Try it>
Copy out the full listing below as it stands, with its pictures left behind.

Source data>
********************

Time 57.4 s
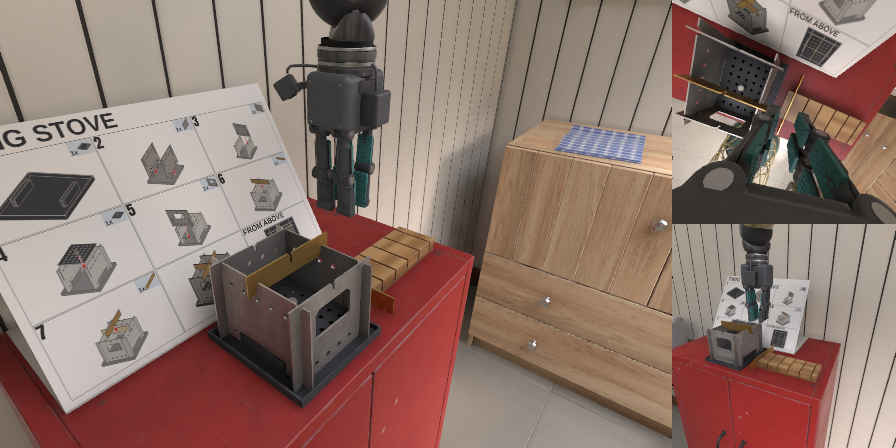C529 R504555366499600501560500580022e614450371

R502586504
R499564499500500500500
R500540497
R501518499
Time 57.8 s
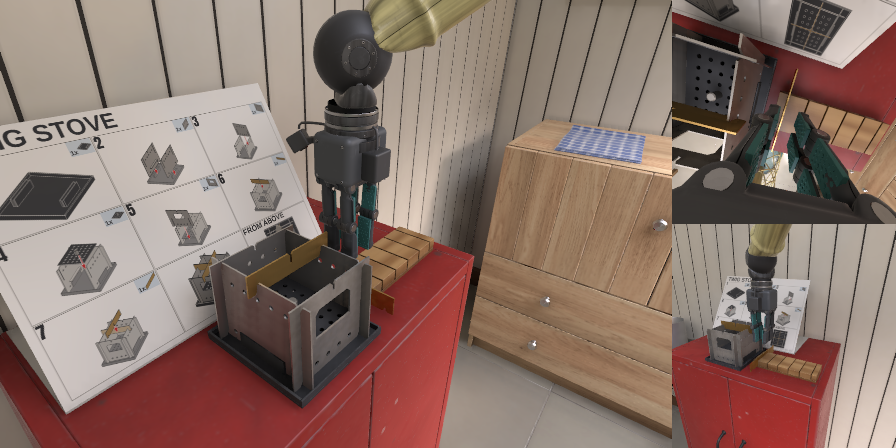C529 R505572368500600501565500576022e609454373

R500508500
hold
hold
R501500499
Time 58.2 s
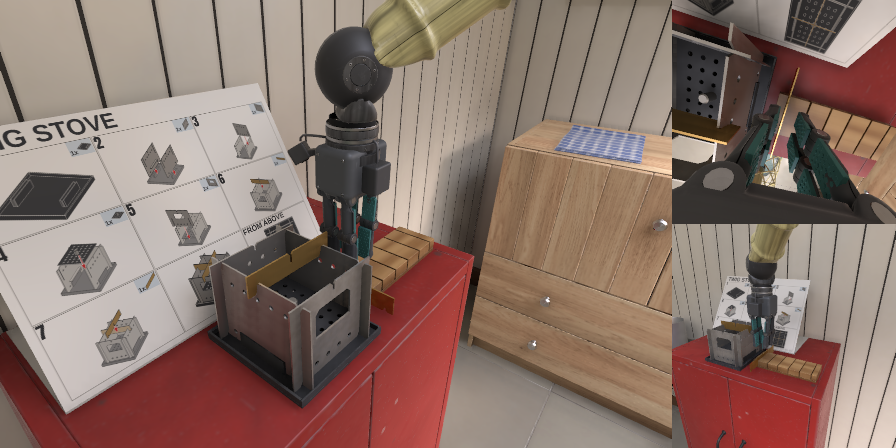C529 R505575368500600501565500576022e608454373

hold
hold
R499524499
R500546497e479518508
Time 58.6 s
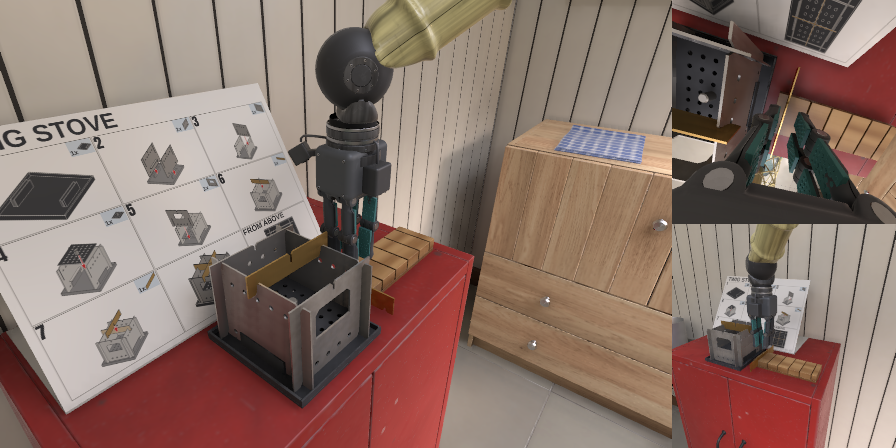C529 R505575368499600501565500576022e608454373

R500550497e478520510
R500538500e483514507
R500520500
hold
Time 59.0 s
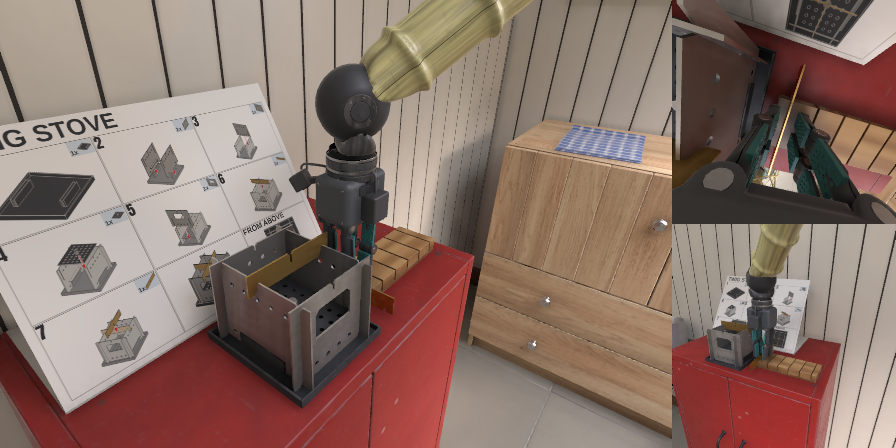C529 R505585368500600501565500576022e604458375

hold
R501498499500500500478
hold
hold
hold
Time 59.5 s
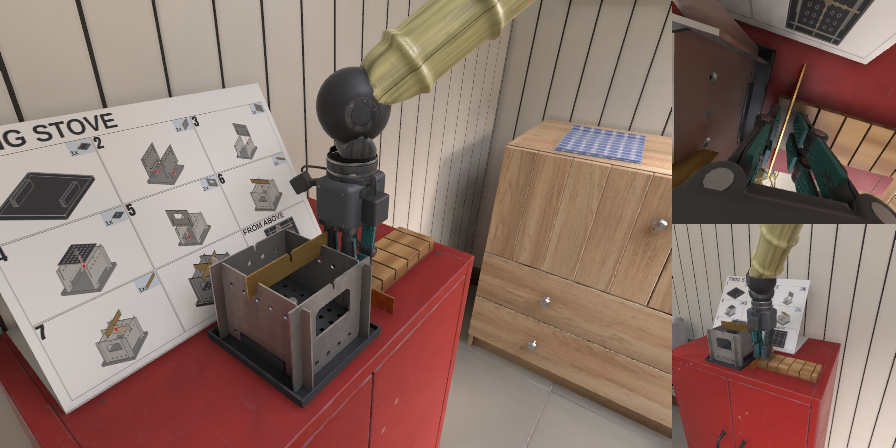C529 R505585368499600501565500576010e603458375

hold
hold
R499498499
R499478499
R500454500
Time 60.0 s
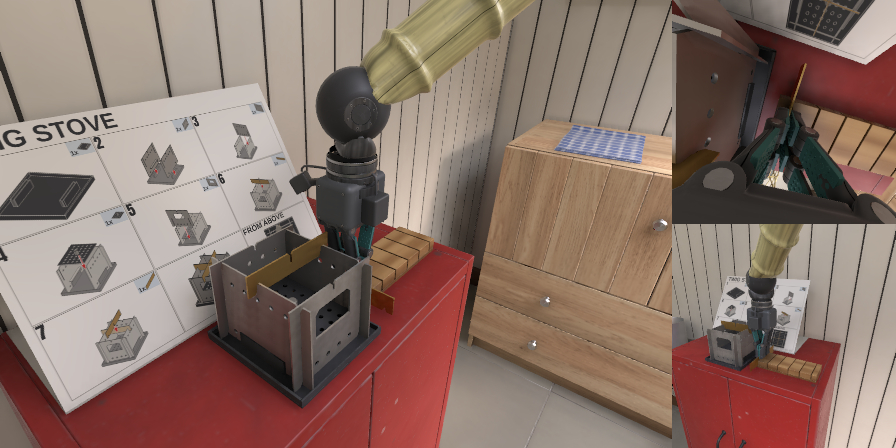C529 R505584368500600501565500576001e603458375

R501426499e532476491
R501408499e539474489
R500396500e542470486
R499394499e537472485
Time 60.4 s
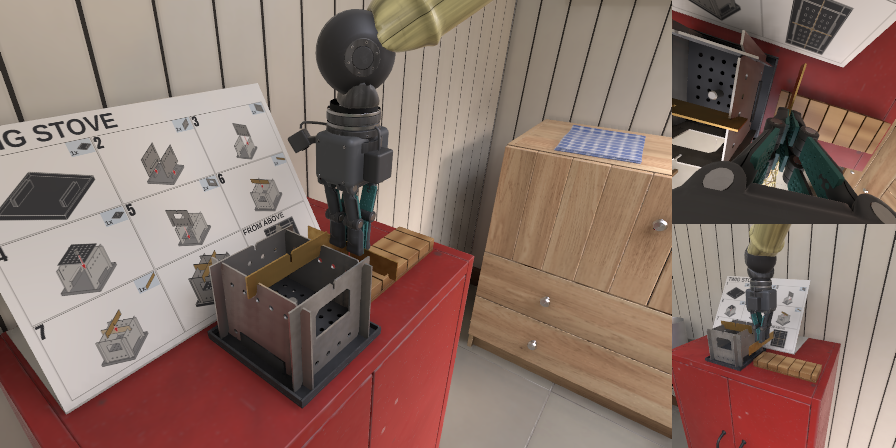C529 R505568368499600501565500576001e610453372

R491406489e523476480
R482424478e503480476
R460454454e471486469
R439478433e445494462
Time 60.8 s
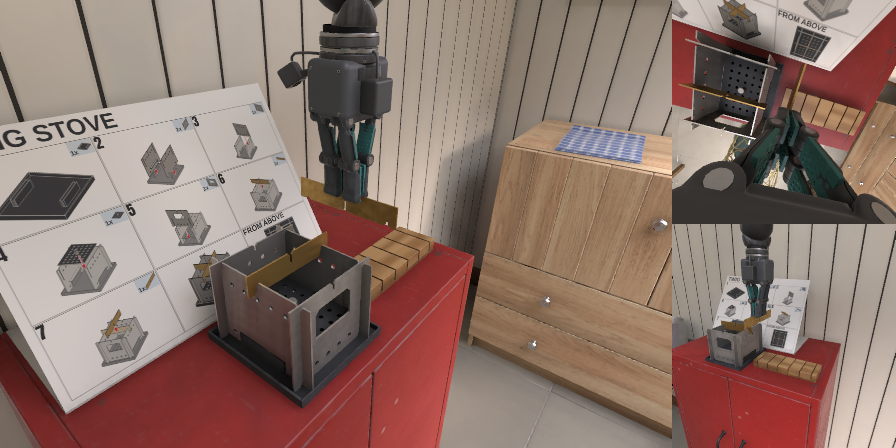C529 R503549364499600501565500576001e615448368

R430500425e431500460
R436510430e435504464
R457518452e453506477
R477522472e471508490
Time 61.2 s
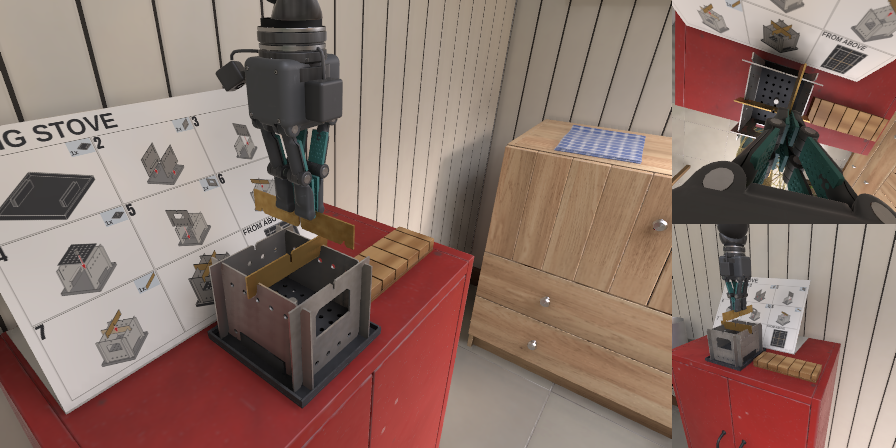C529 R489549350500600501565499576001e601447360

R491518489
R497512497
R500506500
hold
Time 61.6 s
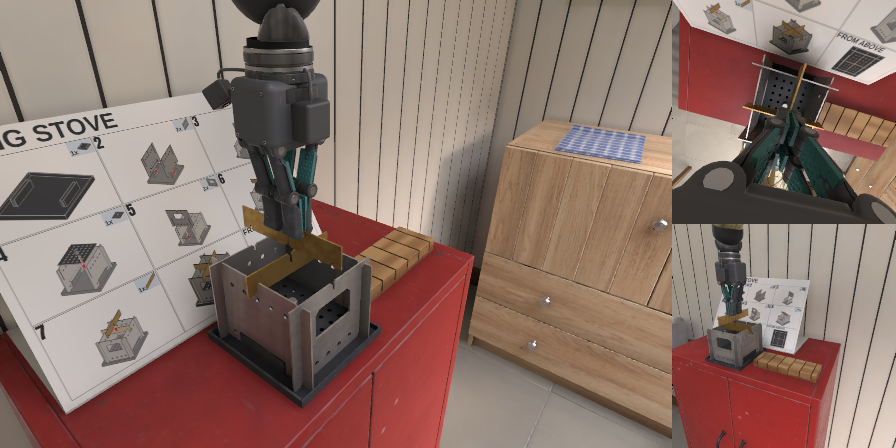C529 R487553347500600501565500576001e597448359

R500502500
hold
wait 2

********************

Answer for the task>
Time 57.4 s
C529 R504555366499600501560500580022e614450371

R502586504
R499564499500500500500
R500540497
R501518499
Time 57.8 s
C529 R505572368500600501565500576022e609454373

R500508500
hold
hold
R501500499
Time 58.2 s
C529 R505575368500600501565500576022e608454373

hold
hold
R499524499
R500546497e479518508
Time 58.6 s
C529 R505575368499600501565500576022e608454373

R500550497e478520510
R500538500e483514507
R500520500
hold
Time 59.0 s
C529 R505585368500600501565500576022e604458375

hold
R501498499500500500478
hold
hold
hold
Time 59.5 s
C529 R505585368499600501565500576010e603458375

hold
hold
R499498499
R499478499
R500454500
Time 60.0 s
C529 R505584368500600501565500576001e603458375

R501426499e532476491
R501408499e539474489
R500396500e542470486
R499394499e537472485
Time 60.4 s
C529 R505568368499600501565500576001e610453372

R491406489e523476480
R482424478e503480476
R460454454e471486469
R439478433e445494462
Time 60.8 s
C529 R503549364499600501565500576001e615448368

R430500425e431500460
R436510430e435504464
R457518452e453506477
R477522472e471508490
Time 61.2 s
C529 R489549350500600501565499576001e601447360

R491518489
R497512497
R500506500
hold
Time 61.6 s
C529 R487553347500600501565500576001e597448359

R500502500
hold
wait 2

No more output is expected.